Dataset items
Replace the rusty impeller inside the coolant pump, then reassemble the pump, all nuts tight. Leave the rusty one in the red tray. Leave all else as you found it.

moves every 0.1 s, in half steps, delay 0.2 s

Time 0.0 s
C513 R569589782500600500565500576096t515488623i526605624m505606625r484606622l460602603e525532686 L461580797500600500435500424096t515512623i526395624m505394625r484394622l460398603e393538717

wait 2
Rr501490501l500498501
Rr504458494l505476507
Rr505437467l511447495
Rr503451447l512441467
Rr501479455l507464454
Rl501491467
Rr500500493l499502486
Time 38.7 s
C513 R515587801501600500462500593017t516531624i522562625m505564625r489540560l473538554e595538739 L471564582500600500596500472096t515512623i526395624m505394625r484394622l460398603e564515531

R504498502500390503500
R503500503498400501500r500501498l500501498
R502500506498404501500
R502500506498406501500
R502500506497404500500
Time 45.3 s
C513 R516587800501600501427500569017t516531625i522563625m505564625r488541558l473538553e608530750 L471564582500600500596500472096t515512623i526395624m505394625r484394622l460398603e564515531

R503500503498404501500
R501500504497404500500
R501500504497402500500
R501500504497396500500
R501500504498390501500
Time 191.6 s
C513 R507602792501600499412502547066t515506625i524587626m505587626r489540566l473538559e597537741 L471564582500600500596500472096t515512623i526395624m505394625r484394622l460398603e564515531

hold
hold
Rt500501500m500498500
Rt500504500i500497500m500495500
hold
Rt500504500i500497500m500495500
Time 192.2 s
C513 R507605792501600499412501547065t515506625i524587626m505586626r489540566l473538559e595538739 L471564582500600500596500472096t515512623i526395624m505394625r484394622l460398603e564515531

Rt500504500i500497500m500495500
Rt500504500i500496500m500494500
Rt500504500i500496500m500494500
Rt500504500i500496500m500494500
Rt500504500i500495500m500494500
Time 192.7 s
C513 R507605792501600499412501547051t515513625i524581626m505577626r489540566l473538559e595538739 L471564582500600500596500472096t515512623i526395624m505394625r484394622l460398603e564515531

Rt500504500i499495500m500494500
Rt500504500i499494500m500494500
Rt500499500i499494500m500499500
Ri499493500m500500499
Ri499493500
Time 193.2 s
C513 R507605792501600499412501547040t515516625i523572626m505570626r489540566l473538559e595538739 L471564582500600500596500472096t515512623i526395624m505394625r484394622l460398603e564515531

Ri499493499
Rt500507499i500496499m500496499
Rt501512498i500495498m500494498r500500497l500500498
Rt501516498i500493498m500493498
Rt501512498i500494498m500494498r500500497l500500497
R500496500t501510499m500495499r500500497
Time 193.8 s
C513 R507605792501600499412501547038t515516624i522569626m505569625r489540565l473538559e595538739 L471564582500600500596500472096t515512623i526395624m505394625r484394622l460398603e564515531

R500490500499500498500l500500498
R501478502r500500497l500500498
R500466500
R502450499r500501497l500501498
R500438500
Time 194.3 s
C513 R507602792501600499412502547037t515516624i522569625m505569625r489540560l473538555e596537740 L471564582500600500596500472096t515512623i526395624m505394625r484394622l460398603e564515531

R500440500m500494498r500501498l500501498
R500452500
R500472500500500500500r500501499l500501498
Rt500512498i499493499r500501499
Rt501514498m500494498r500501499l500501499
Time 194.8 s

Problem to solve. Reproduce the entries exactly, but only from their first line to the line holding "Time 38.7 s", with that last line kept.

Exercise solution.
Replace the rusty impeller inside the coolant pump, then reassemble the pump, all nuts tight. Leave the rusty one in the red tray. Leave all else as you found it.

moves every 0.1 s, in half steps, delay 0.2 s

Time 0.0 s
C513 R569589782500600500565500576096t515488623i526605624m505606625r484606622l460602603e525532686 L461580797500600500435500424096t515512623i526395624m505394625r484394622l460398603e393538717

wait 2
Rr501490501l500498501
Rr504458494l505476507
Rr505437467l511447495
Rr503451447l512441467
Rr501479455l507464454
Rl501491467
Rr500500493l499502486
Time 38.7 s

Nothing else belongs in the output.